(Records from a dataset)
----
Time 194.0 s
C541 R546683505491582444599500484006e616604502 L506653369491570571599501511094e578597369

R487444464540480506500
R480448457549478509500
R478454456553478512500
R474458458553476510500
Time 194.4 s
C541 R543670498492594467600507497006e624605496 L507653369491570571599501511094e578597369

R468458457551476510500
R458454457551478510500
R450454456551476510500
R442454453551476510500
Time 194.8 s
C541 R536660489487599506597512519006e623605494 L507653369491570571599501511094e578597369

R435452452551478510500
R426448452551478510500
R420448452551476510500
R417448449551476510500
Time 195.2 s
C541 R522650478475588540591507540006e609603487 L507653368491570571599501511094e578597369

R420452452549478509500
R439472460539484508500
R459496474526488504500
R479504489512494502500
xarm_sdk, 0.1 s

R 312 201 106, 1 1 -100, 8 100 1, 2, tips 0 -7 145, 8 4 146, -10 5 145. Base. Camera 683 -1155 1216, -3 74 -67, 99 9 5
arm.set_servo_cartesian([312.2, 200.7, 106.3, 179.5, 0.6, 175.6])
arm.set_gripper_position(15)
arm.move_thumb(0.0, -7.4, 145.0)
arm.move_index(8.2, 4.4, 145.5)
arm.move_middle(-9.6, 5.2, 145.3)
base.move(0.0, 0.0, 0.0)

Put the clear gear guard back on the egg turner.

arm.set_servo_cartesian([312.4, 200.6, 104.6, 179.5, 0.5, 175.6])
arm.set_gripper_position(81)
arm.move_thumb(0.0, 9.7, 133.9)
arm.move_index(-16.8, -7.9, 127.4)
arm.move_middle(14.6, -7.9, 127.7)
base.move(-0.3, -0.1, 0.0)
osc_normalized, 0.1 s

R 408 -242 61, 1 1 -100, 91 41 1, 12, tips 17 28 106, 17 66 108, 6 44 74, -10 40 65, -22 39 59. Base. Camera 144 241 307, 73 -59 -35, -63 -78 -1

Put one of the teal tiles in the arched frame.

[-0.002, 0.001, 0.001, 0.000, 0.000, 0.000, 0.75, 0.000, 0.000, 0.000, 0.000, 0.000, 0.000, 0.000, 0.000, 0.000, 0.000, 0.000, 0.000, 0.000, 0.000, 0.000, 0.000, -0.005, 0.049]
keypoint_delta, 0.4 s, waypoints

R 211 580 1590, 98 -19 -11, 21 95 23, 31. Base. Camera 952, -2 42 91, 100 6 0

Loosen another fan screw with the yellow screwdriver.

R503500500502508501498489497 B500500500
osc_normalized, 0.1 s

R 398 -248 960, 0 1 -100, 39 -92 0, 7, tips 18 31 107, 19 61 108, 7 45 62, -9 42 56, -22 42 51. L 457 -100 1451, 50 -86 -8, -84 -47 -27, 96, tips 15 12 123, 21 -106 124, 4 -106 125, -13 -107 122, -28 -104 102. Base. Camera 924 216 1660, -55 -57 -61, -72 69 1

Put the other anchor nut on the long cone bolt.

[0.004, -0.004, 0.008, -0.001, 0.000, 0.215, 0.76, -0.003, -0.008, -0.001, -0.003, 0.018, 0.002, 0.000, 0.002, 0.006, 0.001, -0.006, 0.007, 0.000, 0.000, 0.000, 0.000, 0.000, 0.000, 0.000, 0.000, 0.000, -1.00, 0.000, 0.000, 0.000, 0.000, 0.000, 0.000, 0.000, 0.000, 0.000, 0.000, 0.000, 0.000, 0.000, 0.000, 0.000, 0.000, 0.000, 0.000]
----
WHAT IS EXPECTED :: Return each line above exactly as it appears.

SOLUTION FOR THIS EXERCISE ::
Time 194.0 s
C541 R546683505491582444599500484006e616604502 L506653369491570571599501511094e578597369

R487444464540480506500
R480448457549478509500
R478454456553478512500
R474458458553476510500
Time 194.4 s
C541 R543670498492594467600507497006e624605496 L507653369491570571599501511094e578597369

R468458457551476510500
R458454457551478510500
R450454456551476510500
R442454453551476510500
Time 194.8 s
C541 R536660489487599506597512519006e623605494 L507653369491570571599501511094e578597369

R435452452551478510500
R426448452551478510500
R420448452551476510500
R417448449551476510500
Time 195.2 s
C541 R522650478475588540591507540006e609603487 L507653368491570571599501511094e578597369

R420452452549478509500
R439472460539484508500
R459496474526488504500
R479504489512494502500
xarm_sdk, 0.1 s

R 312 201 106, 1 1 -100, 8 100 1, 2, tips 0 -7 145, 8 4 146, -10 5 145. Base. Camera 683 -1155 1216, -3 74 -67, 99 9 5
arm.set_servo_cartesian([312.2, 200.7, 106.3, 179.5, 0.6, 175.6])
arm.set_gripper_position(15)
arm.move_thumb(0.0, -7.4, 145.0)
arm.move_index(8.2, 4.4, 145.5)
arm.move_middle(-9.6, 5.2, 145.3)
base.move(0.0, 0.0, 0.0)

Put the clear gear guard back on the egg turner.

arm.set_servo_cartesian([312.4, 200.6, 104.6, 179.5, 0.5, 175.6])
arm.set_gripper_position(81)
arm.move_thumb(0.0, 9.7, 133.9)
arm.move_index(-16.8, -7.9, 127.4)
arm.move_middle(14.6, -7.9, 127.7)
base.move(-0.3, -0.1, 0.0)
osc_normalized, 0.1 s

R 408 -242 61, 1 1 -100, 91 41 1, 12, tips 17 28 106, 17 66 108, 6 44 74, -10 40 65, -22 39 59. Base. Camera 144 241 307, 73 -59 -35, -63 -78 -1

Put one of the teal tiles in the arched frame.

[-0.002, 0.001, 0.001, 0.000, 0.000, 0.000, 0.75, 0.000, 0.000, 0.000, 0.000, 0.000, 0.000, 0.000, 0.000, 0.000, 0.000, 0.000, 0.000, 0.000, 0.000, 0.000, 0.000, -0.005, 0.049]
keypoint_delta, 0.4 s, waypoints

R 211 580 1590, 98 -19 -11, 21 95 23, 31. Base. Camera 952, -2 42 91, 100 6 0

Loosen another fan screw with the yellow screwdriver.

R503500500502508501498489497 B500500500
osc_normalized, 0.1 s

R 398 -248 960, 0 1 -100, 39 -92 0, 7, tips 18 31 107, 19 61 108, 7 45 62, -9 42 56, -22 42 51. L 457 -100 1451, 50 -86 -8, -84 -47 -27, 96, tips 15 12 123, 21 -106 124, 4 -106 125, -13 -107 122, -28 -104 102. Base. Camera 924 216 1660, -55 -57 -61, -72 69 1

Put the other anchor nut on the long cone bolt.

[0.004, -0.004, 0.008, -0.001, 0.000, 0.215, 0.76, -0.003, -0.008, -0.001, -0.003, 0.018, 0.002, 0.000, 0.002, 0.006, 0.001, -0.006, 0.007, 0.000, 0.000, 0.000, 0.000, 0.000, 0.000, 0.000, 0.000, 0.000, -1.00, 0.000, 0.000, 0.000, 0.000, 0.000, 0.000, 0.000, 0.000, 0.000, 0.000, 0.000, 0.000, 0.000, 0.000, 0.000, 0.000, 0.000, 0.000]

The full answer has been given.